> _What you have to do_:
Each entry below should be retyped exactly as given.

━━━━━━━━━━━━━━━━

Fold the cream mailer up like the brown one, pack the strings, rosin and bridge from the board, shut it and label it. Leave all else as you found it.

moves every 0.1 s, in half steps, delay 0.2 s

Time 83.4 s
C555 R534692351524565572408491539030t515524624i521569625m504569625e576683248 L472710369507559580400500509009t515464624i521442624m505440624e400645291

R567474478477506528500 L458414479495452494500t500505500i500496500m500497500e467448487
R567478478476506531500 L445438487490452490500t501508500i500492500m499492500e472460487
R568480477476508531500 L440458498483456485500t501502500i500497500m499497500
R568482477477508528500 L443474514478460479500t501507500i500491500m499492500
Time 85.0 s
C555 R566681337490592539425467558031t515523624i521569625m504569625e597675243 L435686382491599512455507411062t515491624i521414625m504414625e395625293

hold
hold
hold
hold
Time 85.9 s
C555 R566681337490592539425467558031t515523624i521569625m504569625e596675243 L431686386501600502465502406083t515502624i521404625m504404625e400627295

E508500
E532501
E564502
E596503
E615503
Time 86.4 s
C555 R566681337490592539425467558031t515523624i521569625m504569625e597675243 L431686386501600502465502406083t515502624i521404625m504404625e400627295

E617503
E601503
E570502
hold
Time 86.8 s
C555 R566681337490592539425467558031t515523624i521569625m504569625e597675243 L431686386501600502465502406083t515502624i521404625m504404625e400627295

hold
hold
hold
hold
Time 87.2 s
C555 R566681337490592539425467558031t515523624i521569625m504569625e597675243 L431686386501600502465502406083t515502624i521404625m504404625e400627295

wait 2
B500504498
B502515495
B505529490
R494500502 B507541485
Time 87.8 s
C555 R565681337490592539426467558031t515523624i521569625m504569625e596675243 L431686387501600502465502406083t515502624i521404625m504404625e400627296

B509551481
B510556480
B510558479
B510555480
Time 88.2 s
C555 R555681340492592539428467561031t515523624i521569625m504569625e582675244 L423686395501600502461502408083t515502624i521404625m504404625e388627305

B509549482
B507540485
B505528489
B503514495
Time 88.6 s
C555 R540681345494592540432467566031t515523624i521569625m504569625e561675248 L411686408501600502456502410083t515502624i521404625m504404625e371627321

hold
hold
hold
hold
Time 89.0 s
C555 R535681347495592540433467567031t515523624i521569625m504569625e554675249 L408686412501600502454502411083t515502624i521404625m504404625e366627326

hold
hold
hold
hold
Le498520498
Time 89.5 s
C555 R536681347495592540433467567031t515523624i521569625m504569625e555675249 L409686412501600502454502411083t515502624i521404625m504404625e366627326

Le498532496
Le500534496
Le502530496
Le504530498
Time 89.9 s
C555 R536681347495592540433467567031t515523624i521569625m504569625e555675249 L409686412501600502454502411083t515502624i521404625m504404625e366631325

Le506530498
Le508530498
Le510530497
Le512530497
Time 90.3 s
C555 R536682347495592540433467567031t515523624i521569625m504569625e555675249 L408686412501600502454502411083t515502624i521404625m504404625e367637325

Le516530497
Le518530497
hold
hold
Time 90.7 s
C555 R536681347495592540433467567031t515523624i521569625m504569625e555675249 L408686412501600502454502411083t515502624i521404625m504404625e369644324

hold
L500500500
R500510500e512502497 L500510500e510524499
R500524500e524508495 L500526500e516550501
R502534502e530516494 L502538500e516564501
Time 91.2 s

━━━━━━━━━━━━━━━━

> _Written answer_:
Fold the cream mailer up like the brown one, pack the strings, rosin and bridge from the board, shut it and label it. Leave all else as you found it.

moves every 0.1 s, in half steps, delay 0.2 s

Time 83.4 s
C555 R534692351524565572408491539030t515524624i521569625m504569625e576683248 L472710369507559580400500509009t515464624i521442624m505440624e400645291

R567474478477506528500 L458414479495452494500t500505500i500496500m500497500e467448487
R567478478476506531500 L445438487490452490500t501508500i500492500m499492500e472460487
R568480477476508531500 L440458498483456485500t501502500i500497500m499497500
R568482477477508528500 L443474514478460479500t501507500i500491500m499492500
Time 85.0 s
C555 R566681337490592539425467558031t515523624i521569625m504569625e597675243 L435686382491599512455507411062t515491624i521414625m504414625e395625293

hold
hold
hold
hold
Time 85.9 s
C555 R566681337490592539425467558031t515523624i521569625m504569625e596675243 L431686386501600502465502406083t515502624i521404625m504404625e400627295

E508500
E532501
E564502
E596503
E615503
Time 86.4 s
C555 R566681337490592539425467558031t515523624i521569625m504569625e597675243 L431686386501600502465502406083t515502624i521404625m504404625e400627295

E617503
E601503
E570502
hold
Time 86.8 s
C555 R566681337490592539425467558031t515523624i521569625m504569625e597675243 L431686386501600502465502406083t515502624i521404625m504404625e400627295

hold
hold
hold
hold
Time 87.2 s
C555 R566681337490592539425467558031t515523624i521569625m504569625e597675243 L431686386501600502465502406083t515502624i521404625m504404625e400627295

wait 2
B500504498
B502515495
B505529490
R494500502 B507541485
Time 87.8 s
C555 R565681337490592539426467558031t515523624i521569625m504569625e596675243 L431686387501600502465502406083t515502624i521404625m504404625e400627296

B509551481
B510556480
B510558479
B510555480
Time 88.2 s
C555 R555681340492592539428467561031t515523624i521569625m504569625e582675244 L423686395501600502461502408083t515502624i521404625m504404625e388627305

B509549482
B507540485
B505528489
B503514495
Time 88.6 s
C555 R540681345494592540432467566031t515523624i521569625m504569625e561675248 L411686408501600502456502410083t515502624i521404625m504404625e371627321

hold
hold
hold
hold
Time 89.0 s
C555 R535681347495592540433467567031t515523624i521569625m504569625e554675249 L408686412501600502454502411083t515502624i521404625m504404625e366627326

hold
hold
hold
hold
Le498520498
Time 89.5 s
C555 R536681347495592540433467567031t515523624i521569625m504569625e555675249 L409686412501600502454502411083t515502624i521404625m504404625e366627326

Le498532496
Le500534496
Le502530496
Le504530498
Time 89.9 s
C555 R536681347495592540433467567031t515523624i521569625m504569625e555675249 L409686412501600502454502411083t515502624i521404625m504404625e366631325

Le506530498
Le508530498
Le510530497
Le512530497
Time 90.3 s
C555 R536682347495592540433467567031t515523624i521569625m504569625e555675249 L408686412501600502454502411083t515502624i521404625m504404625e367637325

Le516530497
Le518530497
hold
hold
Time 90.7 s
C555 R536681347495592540433467567031t515523624i521569625m504569625e555675249 L408686412501600502454502411083t515502624i521404625m504404625e369644324

hold
L500500500
R500510500e512502497 L500510500e510524499
R500524500e524508495 L500526500e516550501
R502534502e530516494 L502538500e516564501
Time 91.2 s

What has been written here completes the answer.